Continuing Connected Transactions
Hong Kong Exchanges and Clearing Limited and The Stock Exchange of Hong Kong
Limited take no responsibility for the contents of this announcement, make no
representation as to its accuracy or completeness and expressly disclaim any
liability whatsoever for any loss howsoever arising from or in reliance upon
the whole or any part of the contents of this announcement.
DATANG INTERNATIONAL POWER GENERATION CO., LTD.
(a sino-foreign joint stock limited company incorporated in the
People's Republic of China)
(Stock Code: 00991)
ANNOUNCEMENT
CONTINUING CONNECTED TRANSACTIONS
FRAMEWORK AGREEMENT FOR CENTRALISED PURCHASE
The Board is pleased to announce that on 15 June 2012, the Company entered
into the Framework Agreement for Centralised Purchase with China Water
Resources and Power, a wholly-owned subsidiary of CDC, in connection with the
centralised purchase of machinery, equipment and materials required for
project construction through China Water Resources and Power.
CONTINUING CONNECTED TRANSACTIONS
As at the date of this announcement, CDC and its subsidiaries hold a total of
approximately 34.71% of the issued share capital of the Company. As China Water
Resources and Power is a wholly-owned subsidiary of CDC, China Water Resources
and Power is therefore a connected person of the Company under Chapter 14A of
the Listing Rules.
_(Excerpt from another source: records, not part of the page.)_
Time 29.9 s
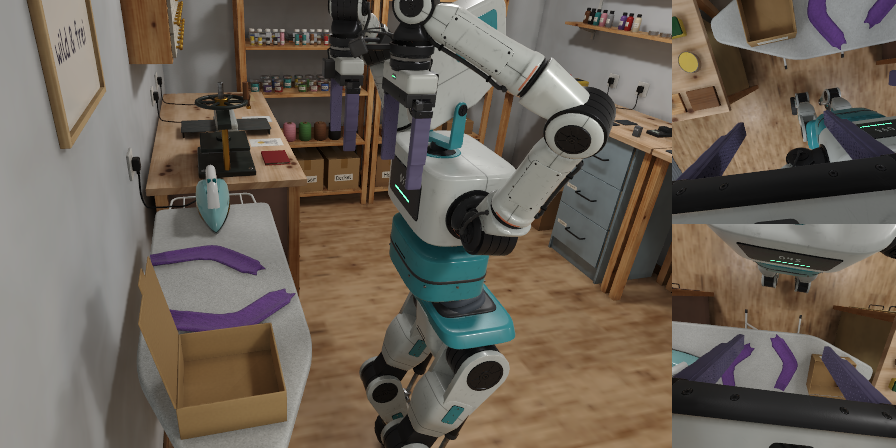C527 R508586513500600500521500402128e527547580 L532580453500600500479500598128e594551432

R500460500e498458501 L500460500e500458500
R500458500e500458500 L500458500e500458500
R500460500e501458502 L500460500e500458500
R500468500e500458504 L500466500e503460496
The transactions contemplated under the Framework Agreement
for Centralised Purchase constitute continuing connected transactions of the
Company.
As each of the applicable percentage ratios (as defined in Rule 14.07 of the
Listing Rules) of the Framework Agreement for Centralised Purchase is more than
0.1% but less than 5%, such transactions are only subject to the reporting and
announcement requirements, but do not require the approval by the independent
shareholders of the Company under Chapter 14A of the Listing Rules.
BACKGROUND
In order to regulate and enhance the management of purchase of project
materials and to leverage bulk purchase advantages, the Company and China Water
Resources and Power, a subsidiary of CDC, entered into the Framework Agreement
for Centralised Purchase on 15 June 2012 to centralise the purchase of
machinery, equipment and materials required for project construction so as to
enhance quality of purchase and lower purchase costs, thereby enhancing the
profitability of the Company.
FRAMEWORK AGREEMENT FOR CENTRALISED PURCHASE
Date
15 June 2012
Parties
(i) The Company; and
(ii) China Water Resources and Power
Subject Matter
1. China Water Resources and Power agreed to conduct centralised purchase of
machinery, equipment and materials required for project construction in
accordance with the demands of the Company and/or its subordinated
enterprises for project construction machinery, equipment and materials.
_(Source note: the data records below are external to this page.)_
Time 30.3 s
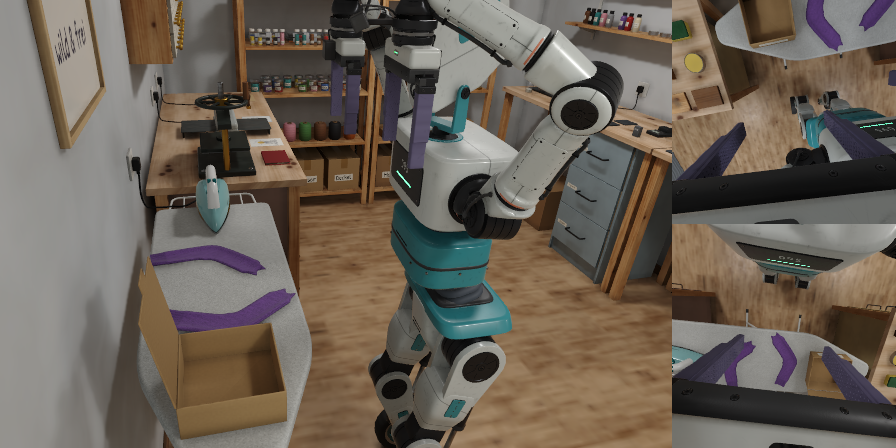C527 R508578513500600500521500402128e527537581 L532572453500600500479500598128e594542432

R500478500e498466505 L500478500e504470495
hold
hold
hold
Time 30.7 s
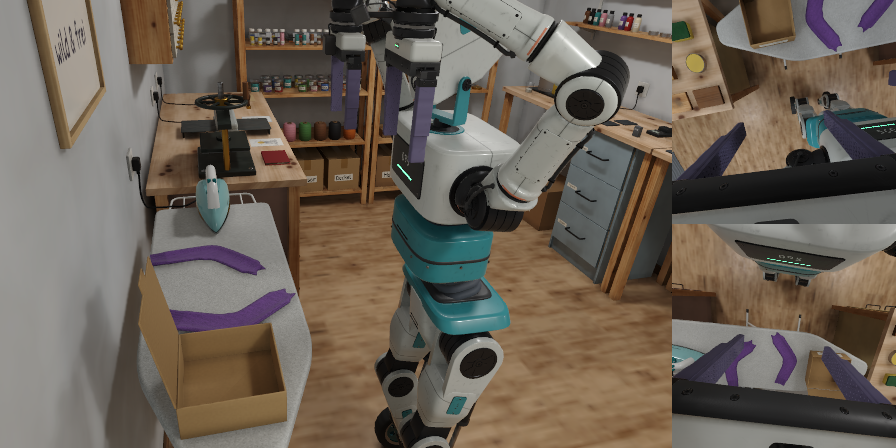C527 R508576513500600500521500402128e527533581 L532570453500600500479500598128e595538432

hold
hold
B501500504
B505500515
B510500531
The selling prices of such project construction machinery, equipment and
materials offered by China Water Resources and Power shall not be higher
than the prevailing average market prices of such project construction
machinery, equipment and materials.
2. According to the actual demands of the Company and/or its subordinated
enterprises, China Water Resources and Power will conduct tender of
materials purchase in accordance with relevant law and regulations of the
State. The process of purchase tender conducted by China Water Resources
and Power will be under the supervision of the Company.
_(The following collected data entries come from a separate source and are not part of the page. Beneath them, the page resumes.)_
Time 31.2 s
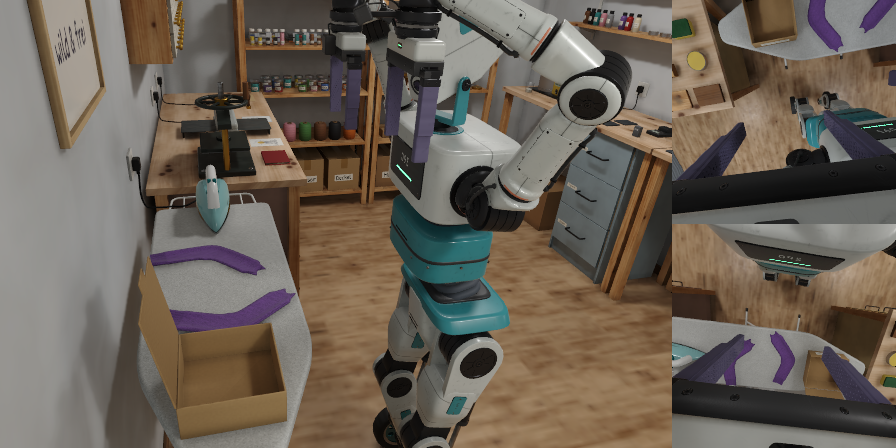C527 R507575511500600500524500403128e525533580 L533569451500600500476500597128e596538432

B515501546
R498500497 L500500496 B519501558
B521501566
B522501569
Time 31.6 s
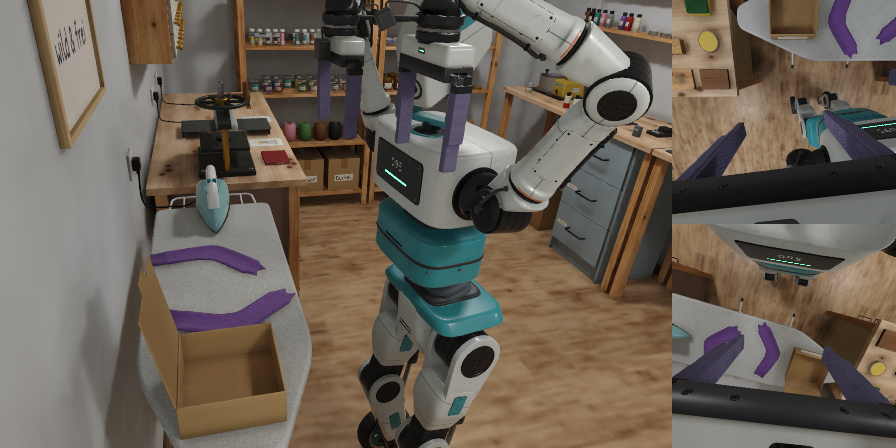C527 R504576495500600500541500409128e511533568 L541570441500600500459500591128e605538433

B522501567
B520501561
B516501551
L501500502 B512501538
3. Pursuant to the tender results, the Company and/or its subordinated
enterprises will enter into specific purchase contracts with China Water
Resources and Power setting out specific terms for the purchase, but such
terms shall be consistent with the principles and the terms of the
Framework Agreement for Centralised Purchase. China Water Resources and
Power will be responsible for the coordination of the supply of goods and
the examination of the arrival goods, as well as resolving problems during
the implementation of the purchase contracts.
Term
The term of the Framework Agreement for Centralised Purchase is from 1 June
2012 to 31 December 2012.
The Company confirms that each of the applicable percentage ratios (as defined
under Rule 14.07 of the Listing Rules) in respect of the transactions amount
under the Framework Agreement for Centralised Purchase for the period from 1
June 2012 to the date of this announcement did not exceed the de minimis
threshold set out under Chapter 14A of the Listing Rules.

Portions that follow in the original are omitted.